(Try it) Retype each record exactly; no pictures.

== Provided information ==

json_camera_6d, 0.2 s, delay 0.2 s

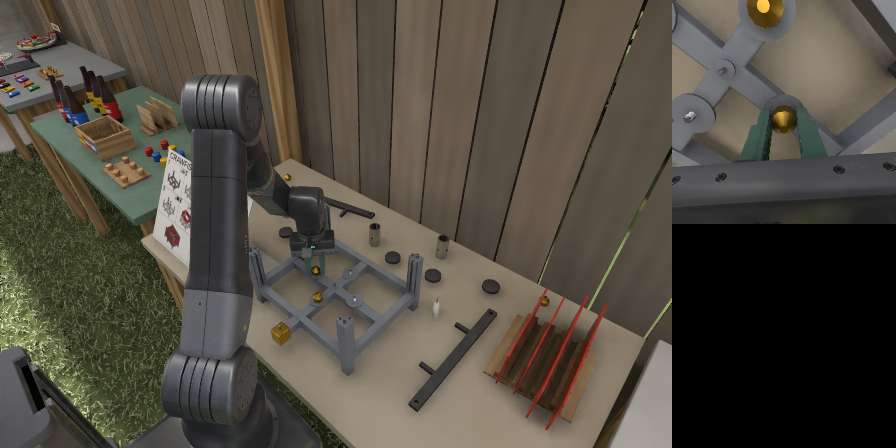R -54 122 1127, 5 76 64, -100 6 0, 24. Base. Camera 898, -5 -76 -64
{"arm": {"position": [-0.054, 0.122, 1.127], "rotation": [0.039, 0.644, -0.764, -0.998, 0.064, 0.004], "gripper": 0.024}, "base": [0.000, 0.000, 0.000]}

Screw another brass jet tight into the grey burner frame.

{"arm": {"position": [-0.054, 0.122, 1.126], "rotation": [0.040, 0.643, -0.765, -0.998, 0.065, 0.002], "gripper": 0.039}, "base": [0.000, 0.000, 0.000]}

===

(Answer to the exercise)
json_camera_6d, 0.2 s, delay 0.2 s

R -54 122 1127, 5 76 64, -100 6 0, 24. Base. Camera 898, -5 -76 -64
{"arm": {"position": [-0.054, 0.122, 1.127], "rotation": [0.039, 0.644, -0.764, -0.998, 0.064, 0.004], "gripper": 0.024}, "base": [0.000, 0.000, 0.000]}

Screw another brass jet tight into the grey burner frame.

{"arm": {"position": [-0.054, 0.122, 1.126], "rotation": [0.040, 0.643, -0.765, -0.998, 0.065, 0.002], "gripper": 0.039}, "base": [0.000, 0.000, 0.000]}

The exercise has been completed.